The aim of this study was to use a more global view of the appearance of blueberry metabolites into biological fluids after the consumption of whole or juiced fruit using a metabolite profiling approach. We show here that consumption of either whole or juiced blueberries influences the plasma and urinary metabolome 2 h after consumption. Whole blueberry consumption resulted in a 4- to 7-fold-higher number of features appearing in the urine and plasma than juiced blueberry consumption. The majority of features detected (>90 %) were not influenced by blueberry consumption, and out of the features that were influenced (approx. 1000) only 3–19 % were significantly increased after blueberry treatment (plasma or urine, respectively). The low proportion of features influenced by the intervention suggests that processing of blueberries into a juice does not have a great effect on the bio-accessibility of metabolites in the time frame studied, but we appreciate that using one time point is a major limitation. Our study used a profiling approach as it can highlight global differences between the delivery of the fruit that more specific targeted approaches cannot. We found spot urine samples to be more information-rich than plasma samples. Spot urine samples are being increasingly used in nutritional metabolomic studies( Reference Lloyd, Beckmann and Fave 27 , Reference Beckmann, Joosen and Clarke 28 , Reference Rothwell, Fillatre and Martin 38 , Reference Garcia-Aloy, Llorach and Urpi-Sarda 39 ) as they appear to be representative of timed collections, and are robust and reproducible( Reference Fave, Beckmann and Lloyd 33 , Reference Beckmann, Lloyd and Haldar 40 , Reference Lloyd, Fave and Beckmann 41 ). Spot collections avoid the necessity for collecting large volumes of urine that may deteriorate over the collection time and are very reflective of dietary exposure( Reference Fave, Beckmann and Lloyd 33 , Reference Beckmann, Lloyd and Haldar 40 , Reference Lloyd, Fave and Beckmann 41 ). Therefore, spot urines were used in the current study.

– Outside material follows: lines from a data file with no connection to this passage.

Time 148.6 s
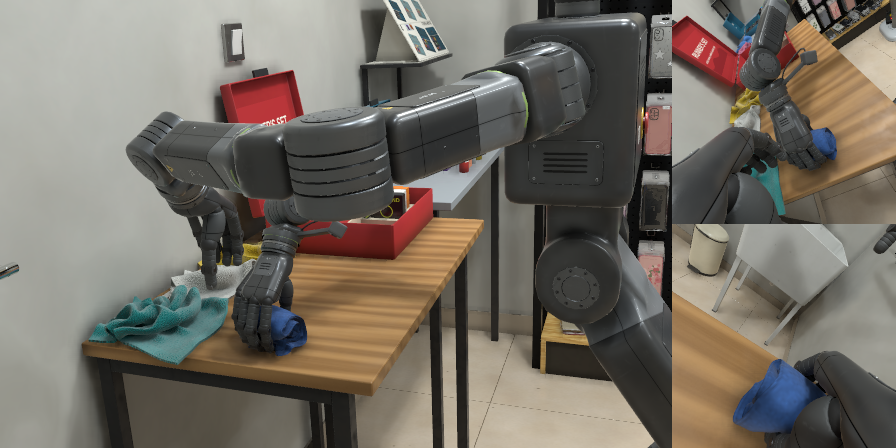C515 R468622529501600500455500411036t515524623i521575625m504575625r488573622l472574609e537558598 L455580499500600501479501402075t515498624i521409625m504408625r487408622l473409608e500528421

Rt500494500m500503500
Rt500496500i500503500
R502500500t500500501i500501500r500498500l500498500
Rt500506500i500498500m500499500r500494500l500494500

PLS-DA models of all treatment groups in both plasma and urine were poor and lacked good discriminating ability. The samples from both pre-treatments clustered together, implying a similarity of their metabolic profiles; this highlights that even in the absence of a dietary control the variation in metabolite profiles was limited and did not influence the impact of the blueberry treatment. Importantly, when comparing whole v. juiced profiles, there was good discriminating ability, highlighting that each treatment caused differential changes to each metabolome after 2 h. Permutation tests showed the validity of all models, as overfitting can be an issue when analysing data containing thousands of variables. Even so, the number of species that had good power (>0·8) was relatively low. When pairwise analysis was performed on post-treatments only, fewer species were significantly different (Table 3). For example, out of 455 features in urine that were significantly influenced by the intervention, only one ion was significantly higher following juice than whole blueberry treatment in positive ion mode, whereas seventy-one features were significantly higher after whole blueberry treatment.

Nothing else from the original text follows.